Holding Change: Seni Merawat Perubahan

Oleh Dani Wahyu Munggoro, INSPIRIT

Kita sering merasa harus mengendalikan waktu. Padahal, waktu adalah sungai yang tak pernah bisa dihentikan. Maka, adrienne maree brown mengajak kita untuk belajar merawat perubahan itu sendiri, alih-alih melawannya.

Sebuah ruangan tak pernah hanya berisi orang. Ia selalu menyimpan getaran, juga ingatan. Maka “holding change” adalah seni memegang energi yang tak terlihat itu, agar ia bisa mengalir pada alur yang semestinya.

Fasilitasi bukanlah sekadar memimpin rapat. Mediasi bukan hanya menyelesaikan sengketa. Keduanya adalah praktik sakral untuk memudahkan orang-orang menemukan jalan bersama, bukan sekadar jalan keluar.

Perubahan besar tak pernah datang tiba-tiba. Ia tumbuh dari yang kecil, dari yang remeh. Oleh karena itu, kita harus merayakan setiap langkah kecil, karena ia adalah cermin dari langkah besar yang akan terjadi kelak.

Kepercayaan adalah fondasi yang paling rapuh. Ia tak bisa dipaksa, apalagi dibeli. Fasilitator harus sabar merajutnya dari isyarat-isyarat kecil, dari kerentanan-kerentanan yang jujur.

Tanpa kepercayaan, sebuah pertemuan akan menjadi panggung sandiwara. Orang-orang hanya akan hadir, tapi tidak ada di sana. Ruang menjadi penuh tapi kosong, karena tidak ada yang berani membuka diri.

Konflik bukanlah sebuah kegagalan. Ia justru sebuah sinyal. Ia menunjukkan adanya kebutuhan yang belum terpenuhi, atau sebuah kebenaran yang belum diucapkan.

Mediasi adalah undangan untuk menghadapi sinyal itu. Ia membuka pintu untuk percakapan yang jujur, tapi tetap penuh kasih. Agar kita bisa saling memahami, bukan hanya saling menyalahkan.

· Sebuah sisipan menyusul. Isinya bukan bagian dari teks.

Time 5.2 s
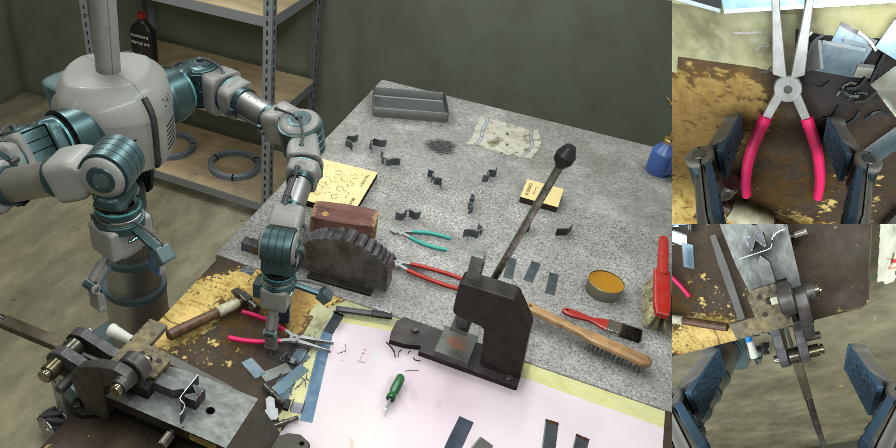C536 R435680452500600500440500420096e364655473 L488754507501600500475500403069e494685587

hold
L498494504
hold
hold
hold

Sistem seringkali mengajarkan kita untuk berpikir tunggal. Nora Bateson menyebutnya “Mono-Cropping Mental”. Kita dipenjara oleh narasi kausalitas yang lurus, padahal dunia itu penuh liku-liku.

Ia mengkritik kepemimpinan yang heroik dan tunggal. Kepemimpinan bukanlah anugerah dari surga, melainkan sebuah produk dari komunitas. Pemimpin sejati adalah ia yang berani melayani, lalu mundur dengan anggun.

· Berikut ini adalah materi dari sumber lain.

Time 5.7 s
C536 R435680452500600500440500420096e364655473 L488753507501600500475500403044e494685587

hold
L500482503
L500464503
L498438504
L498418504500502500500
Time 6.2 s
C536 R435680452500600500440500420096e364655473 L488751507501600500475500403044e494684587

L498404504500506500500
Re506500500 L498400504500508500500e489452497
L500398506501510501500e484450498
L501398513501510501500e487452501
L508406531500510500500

Nora Bateson melihat ada “orang bodoh yang melihat garis batas”. Ia adalah orang yang terjebak dalam dikotomi dan biner, tidak melihat keindahan dari keragaman. Kita harus belajar untuk mengubah pikiran, karena itu adalah tanda dari sebuah proses pembelajaran yang hidup.

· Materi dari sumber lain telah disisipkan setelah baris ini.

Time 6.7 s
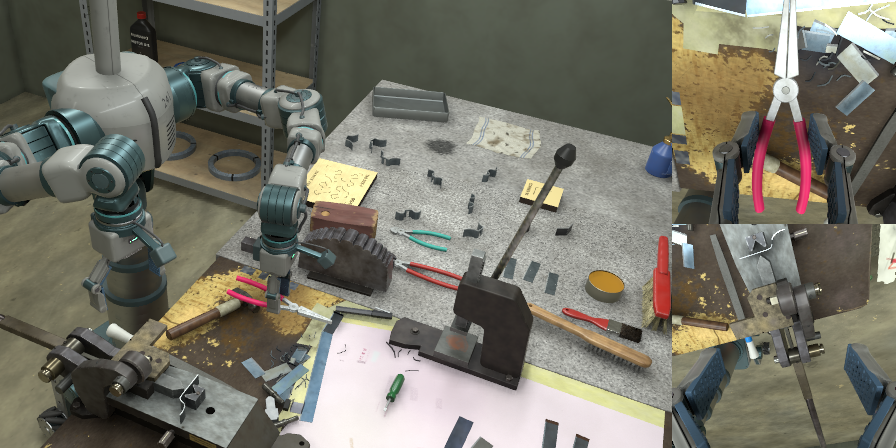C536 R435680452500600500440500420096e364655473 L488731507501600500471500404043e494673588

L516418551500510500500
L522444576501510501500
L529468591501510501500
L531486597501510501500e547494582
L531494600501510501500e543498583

Pengampunan bukanlah sebuah hadiah yang bisa diberikan. Ia adalah sebuah proses, sebuah perjalanan yang panjang. Kita harus melepaskan niat balas dendam, dan belajar dari setiap luka yang ada.

Ekonomi kita cenderung trivial, mereduksi segala sesuatu menjadi objek. Ia memotongnya dari konteks, membuatnya bisa dijual-beli. Bateson mengajak kita membayangkan ekonomi non-trivial, yang tak mengkomodifikasi kehidupan.

Ia menentang sistem ekonomi yang mengukur nilai dari kepemilikan. Nilai sejati ada pada hubungan, bukan pada harga. Maka kita harus menemukan mata uang yang bisa menggambarkan dan merayakan hubungan itu.

Fasilitasi, dalam pandangan adrienne maree brown, adalah tindakan politik yang transformatif. Ia menantang warisan kolonial yang memisahkan manusia dari kemanusiaannya. Keadilan sejati tak bisa tumbuh di atas fondasi yang rapuh.

Kita semua punya “sihir” di dalam diri. Magic bukanlah karisma, tapi sebuah kehadiran yang mengubah. Fasilitator adalah orang yang memberi ruang bagi “sihir” itu untuk muncul, menjadi kekuatan kolektif.

Buku ini juga berbicara tentang “masalah” partisipan dengan penuh empati. Mereka bukanlah orang yang harus disingkirkan, tapi orang yang harus dipahami. Kita harus mencari kekuatan yang tersembunyi di balik setiap tingkah laku yang menantang.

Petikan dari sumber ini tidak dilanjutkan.